C'est la forme type de la musique instrumentale en plusieurs mouvements, directement issue de la "suite".

Écrite à l'origine pour instruments à cordes et orgue (sonate d'église au 16e siècle), ou pour instruments à cordes et clavecin (sonate de chambre au 17e siècle), elle devient presque exclusivement une œuvre pour *clavier seul* (clavecin ou piano) ou pour un instrument quelconque *avec clavier*.

2. Caractères

  • Ensemble composé en principe de trois morceaux (ou mouvements) chacun de coupe ternaire.
  • La présence dans chaque mouvement de deux ou trois thèmes, différant comme caractère, comme structure et comme tonalité, crée un élément nouveau de vie et d'expression.

3. Plan d'ensemble

  1. Premier mouvement : vif (allegro), ton de la sonate
  2. Deuxième mouvement : lent (andante, moderato, adagio, largo), ton de la dominante (*), quelquefois de la sous-dominante (*).
  3. Troisième mouvement : vif (allegro, presto, rondo)

4. Plan et éléments constitutifs de chaque mouvement de la sonate classique

A. Premier mouvement :

rapide (allegro)

Audition : Sonate pour piano et violon no 26 en Si bémol Majeur K 378 de Wolfgang Amadeus Mozart (premier mouvement).

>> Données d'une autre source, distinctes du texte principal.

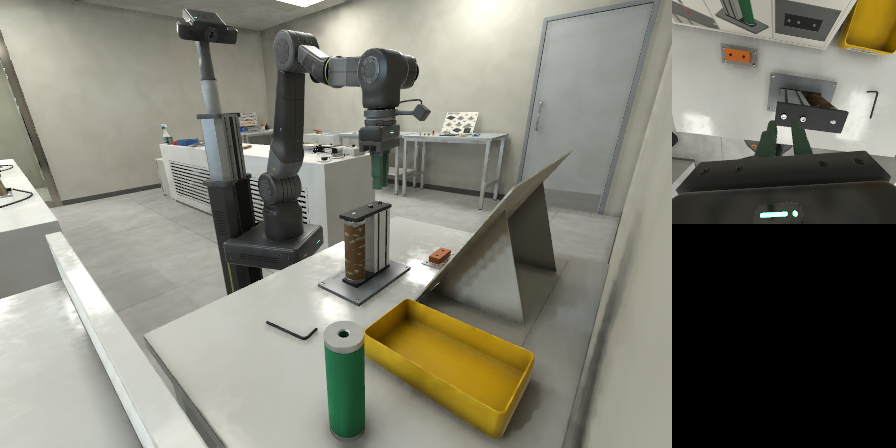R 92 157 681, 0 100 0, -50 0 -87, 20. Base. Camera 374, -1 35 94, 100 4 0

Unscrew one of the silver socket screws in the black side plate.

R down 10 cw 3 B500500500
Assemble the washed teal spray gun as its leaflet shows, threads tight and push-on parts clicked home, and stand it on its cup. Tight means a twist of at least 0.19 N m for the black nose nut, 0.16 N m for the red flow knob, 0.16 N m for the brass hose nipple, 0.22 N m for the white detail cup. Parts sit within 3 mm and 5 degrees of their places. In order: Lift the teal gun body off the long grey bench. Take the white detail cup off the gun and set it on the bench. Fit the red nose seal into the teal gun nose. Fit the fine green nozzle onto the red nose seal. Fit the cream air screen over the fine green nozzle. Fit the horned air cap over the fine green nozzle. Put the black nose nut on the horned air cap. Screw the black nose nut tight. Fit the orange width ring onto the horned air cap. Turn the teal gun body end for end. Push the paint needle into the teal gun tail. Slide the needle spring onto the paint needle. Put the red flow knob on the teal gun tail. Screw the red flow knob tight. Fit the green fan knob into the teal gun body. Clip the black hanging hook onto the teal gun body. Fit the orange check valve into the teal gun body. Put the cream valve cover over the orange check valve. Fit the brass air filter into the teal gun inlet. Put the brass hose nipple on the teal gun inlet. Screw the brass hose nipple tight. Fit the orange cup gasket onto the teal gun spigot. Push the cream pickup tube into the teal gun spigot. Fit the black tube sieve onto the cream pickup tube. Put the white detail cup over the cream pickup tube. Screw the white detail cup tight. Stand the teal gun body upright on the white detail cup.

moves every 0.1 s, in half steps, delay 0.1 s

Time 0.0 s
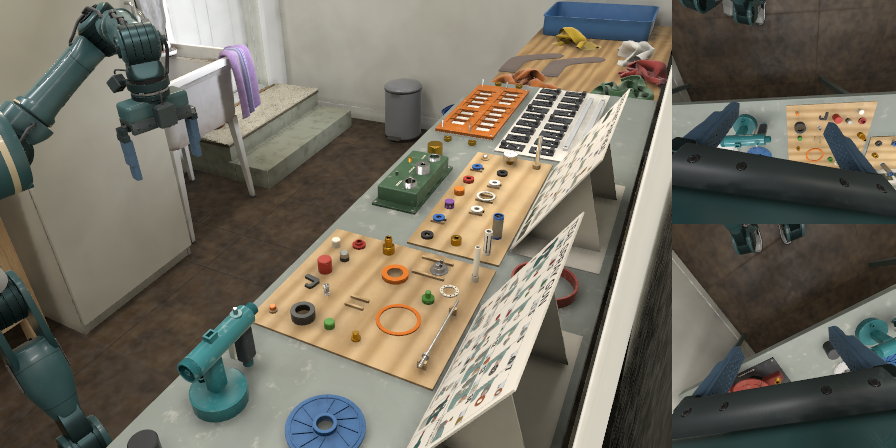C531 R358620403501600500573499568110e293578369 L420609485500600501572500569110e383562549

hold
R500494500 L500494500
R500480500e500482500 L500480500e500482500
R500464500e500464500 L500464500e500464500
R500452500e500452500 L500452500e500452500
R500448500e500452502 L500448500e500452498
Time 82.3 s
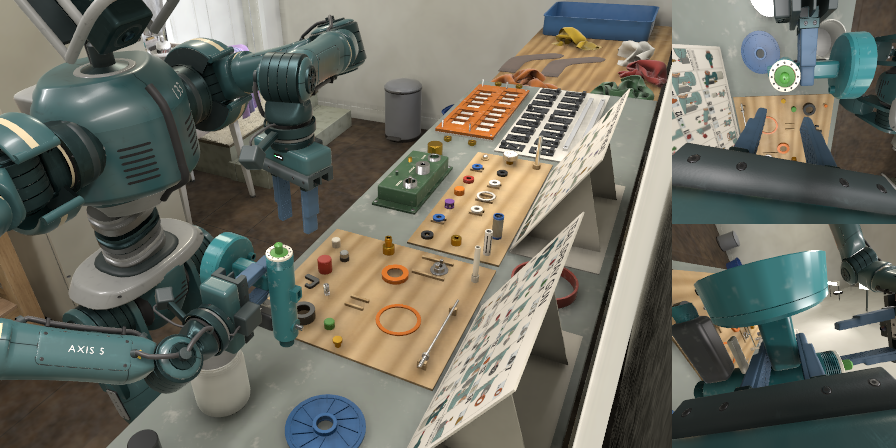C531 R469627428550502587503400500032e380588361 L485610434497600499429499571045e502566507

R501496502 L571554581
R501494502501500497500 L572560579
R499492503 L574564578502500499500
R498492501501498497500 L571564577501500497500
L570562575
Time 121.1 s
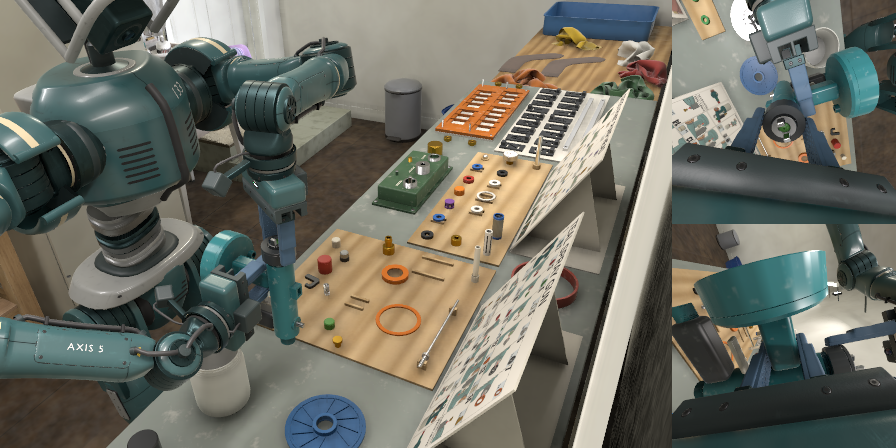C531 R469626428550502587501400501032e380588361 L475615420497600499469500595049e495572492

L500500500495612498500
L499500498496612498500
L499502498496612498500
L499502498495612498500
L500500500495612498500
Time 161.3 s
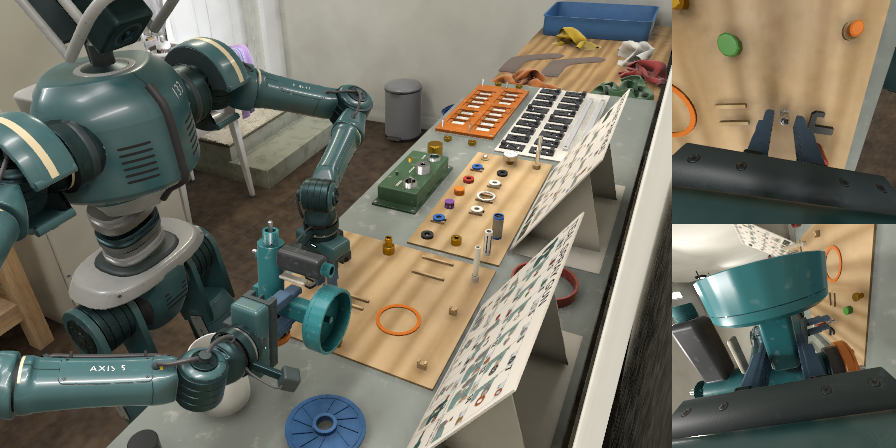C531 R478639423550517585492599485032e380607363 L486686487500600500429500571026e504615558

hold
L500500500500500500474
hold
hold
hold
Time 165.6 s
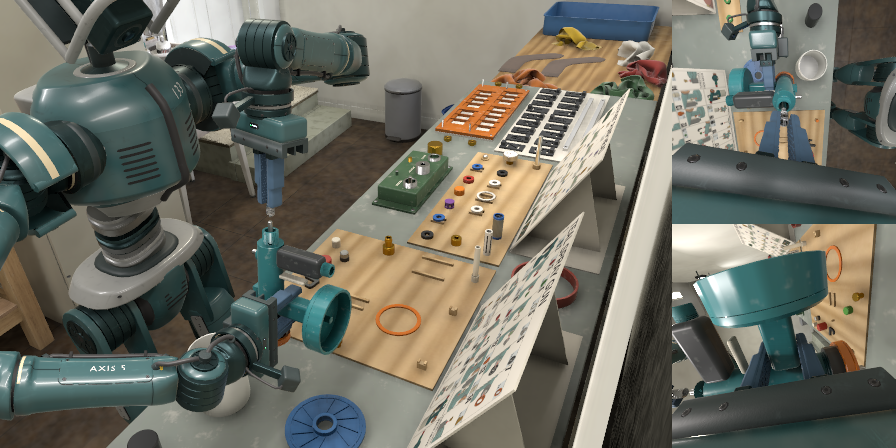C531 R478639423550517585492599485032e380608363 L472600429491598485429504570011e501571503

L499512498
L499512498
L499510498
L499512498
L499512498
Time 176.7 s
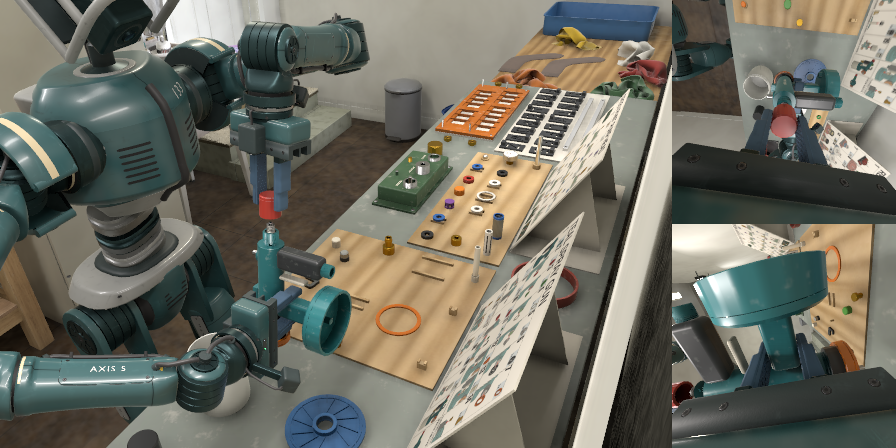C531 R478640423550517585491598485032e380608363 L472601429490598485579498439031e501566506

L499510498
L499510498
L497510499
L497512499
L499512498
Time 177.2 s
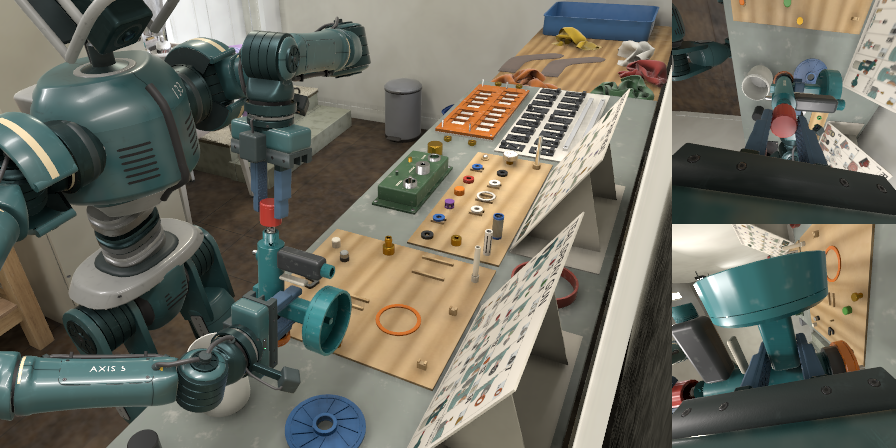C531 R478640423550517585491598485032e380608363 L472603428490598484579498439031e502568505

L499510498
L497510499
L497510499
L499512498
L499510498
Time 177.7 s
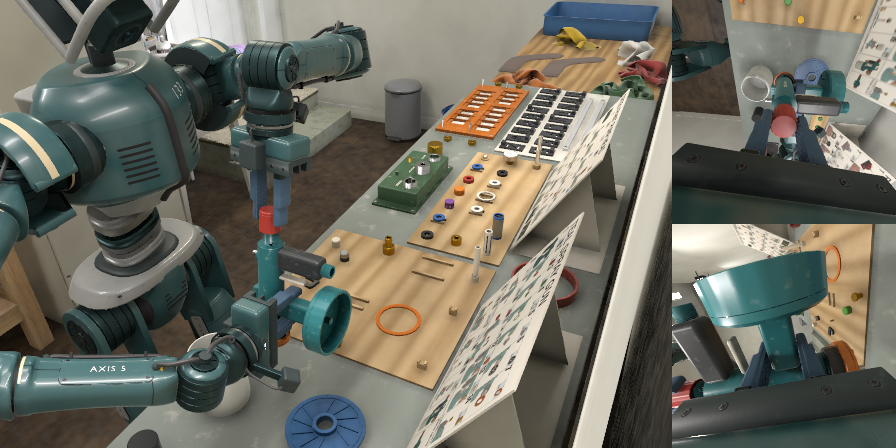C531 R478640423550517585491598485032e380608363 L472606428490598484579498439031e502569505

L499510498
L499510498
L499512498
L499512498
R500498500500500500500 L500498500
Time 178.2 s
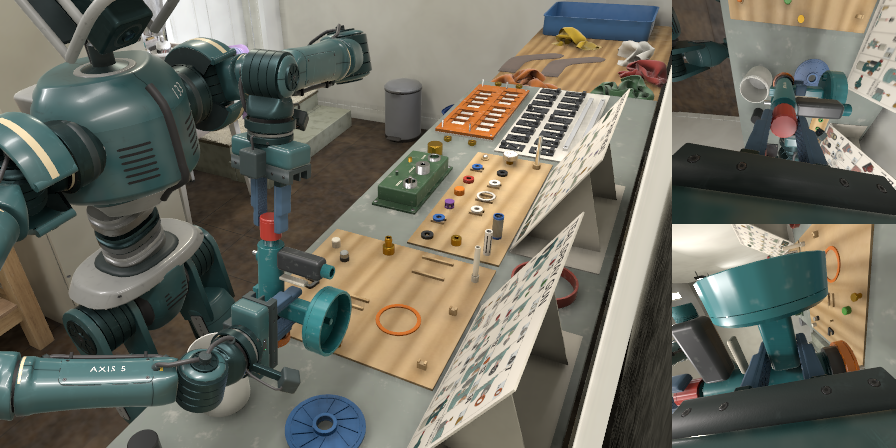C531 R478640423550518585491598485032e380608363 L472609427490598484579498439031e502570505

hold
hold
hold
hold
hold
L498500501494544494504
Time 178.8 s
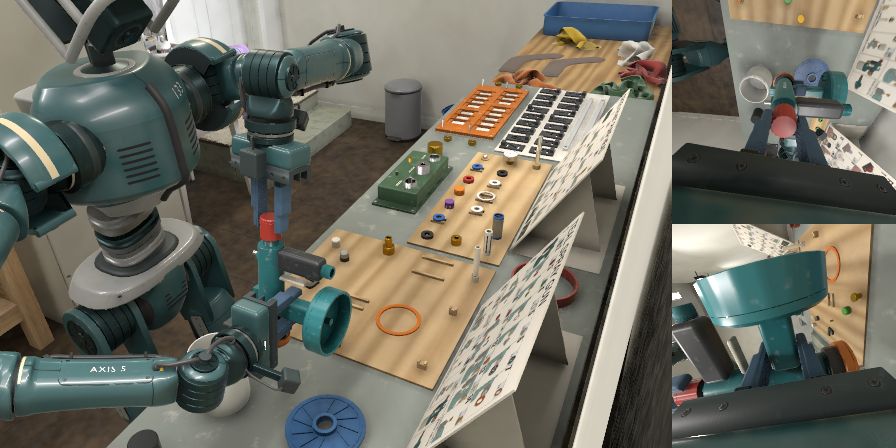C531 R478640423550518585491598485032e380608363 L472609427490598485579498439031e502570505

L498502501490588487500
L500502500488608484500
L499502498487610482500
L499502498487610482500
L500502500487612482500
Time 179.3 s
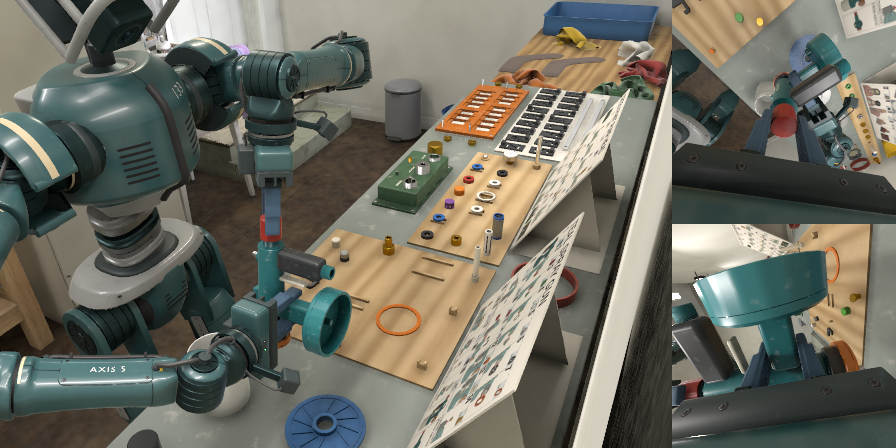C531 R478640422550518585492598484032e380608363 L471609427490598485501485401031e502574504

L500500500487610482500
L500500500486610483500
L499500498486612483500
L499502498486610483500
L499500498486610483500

Introduction lente facultative

  • Exposition des thèmes :
     1. thème A : dans le ton initial, généralement "masculin" (robustesse, caractère rythmique)
     2. Pont : passage plus ou moins développé qui, par une suite de modulations, amène à la tonalité du thème B
     3. thème B : ton de la dominante (*) ou ton relatif majeur (*) si le thème A était mineur, généralement "féminin" (gracieux, caractère mélodique)
     4. thème C (éventuellement) : ton du thème B
    Cette exposition est généralement reprise deux fois intégralement.
  • Développement :
    Travail de caractère savant et polyphonique à partir d'éléments des thèmes et pour lequel le compositeur peut moduler dans les tons voisins du ton initial.
  • Réexposition :
     1. thème A : ton initial
     2. thème B : ton initial
     3. thème C : ton initial
    Remarque: dans la réexposition, il est parfois intercalé un court développement
  • Coda :
    Conclusion où réapparaît le plus souvent le thème A

B. Deuxième mouvement :

lent (andante par exemple) dans le ton de la dominante (*), de la sous-dominante (*) ou, si le premier mouvement était mineur, ton relatif majeur (*).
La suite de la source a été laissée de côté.